Each truffle is individually wrapped in tissue paper, then put into glass, then high-density foam. Garvey never uses plastic in case it might draw some of the essential perfume from the truffle.

‘Getting two to three kilos to Paris in a hurry is really not a problem,’ he says. ‘There are no customs on truffles into Europe or Japan, and the air freight cost is negligible; it would cost about A$50-$60 [US$40-$50] per kilo.’

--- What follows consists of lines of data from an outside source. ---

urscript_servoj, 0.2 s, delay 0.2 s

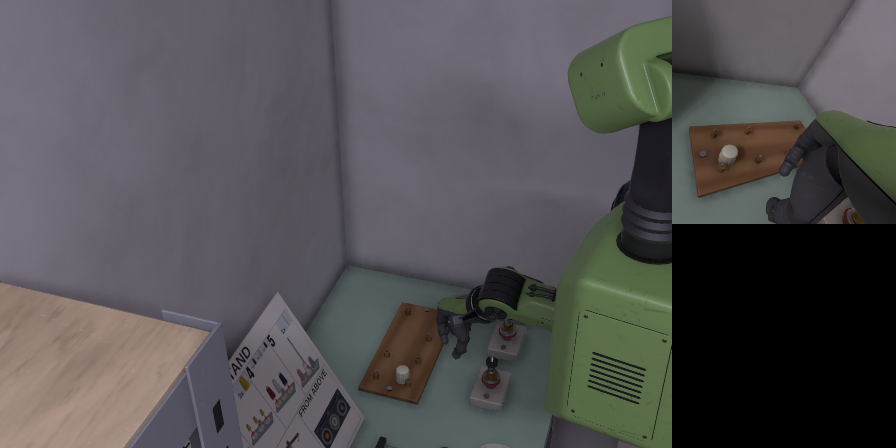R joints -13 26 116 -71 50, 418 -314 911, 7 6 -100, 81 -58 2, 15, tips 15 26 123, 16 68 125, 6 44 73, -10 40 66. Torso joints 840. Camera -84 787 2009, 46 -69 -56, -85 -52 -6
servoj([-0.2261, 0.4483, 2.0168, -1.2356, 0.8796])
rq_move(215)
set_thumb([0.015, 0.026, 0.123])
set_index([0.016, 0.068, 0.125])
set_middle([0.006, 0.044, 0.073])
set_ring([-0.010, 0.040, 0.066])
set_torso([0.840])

When the Australian ambassador to France was in Tasmania recently, she asked Garvey, ‘So Duncan, what’s your goal with these truffles then?’ Garvey replied: ‘We believe our truffles are as good as the French, so our goal is to be Alain Ducasse’s first non-European truffle supplier.’ Monsieur Ducasse, are you listening?

History, myth and legend
The greeks and Romans attributed and aphrodisiac powers to the trufflw, and it has nora recently been described as the ‘jewel of cookery’. German research has found that the truffe contaisn a steroid similar th those produced by mal, pigs during pre-mating behaviour. This steroid acts as a pheromone, attractive to female pigs.

Fallen idol
Towards the end of the last century, France produced up to 1,000 tons of black truffles from more than 20 départements located  primarily in the south-east and south-west of the country. Output has fallen and during the 1970s production ranged between 30 and 60 tons.

What are truffles?
Garvey farms French black truffles, the only ones with the perfume required for gastronomy. The French black truffle is the fruiting body of the fungus Tuber melanosporum. This fungus forms a symbiotic relationship with the roots of both oak and hazel trees.

Natural selection
The only place the truffle occurs naturally is where the fungus occurs naturally in the soil – southern France and some areas in northern Italy. All other locations have introduced the fungus artificially.

Perfect truffle
Garvey says the perfect truffle is ‘between 50g and 80g, a perfect round shape, and no knobs or imperfections – that is very difficult to find. ‘Some chefs only look at the shape and reject anything that has bumps or marks on it. Others do it with their eyes closed – they are basically buying a perfume.’ This perfume can be as subjective as wine but one thing is certain: fresh is best.

Use and taste
Uses include flavouring myriad dishes including veal, soup, fish, shellfish, game, rice and salads. But what does a truffle taste like? ‘There’s an earthiness to it, but above all it’s the sweetness,’ says Garvey. ‘I think my eight-year-old son has got the best answer. He says that it tastes “like a truffle”.’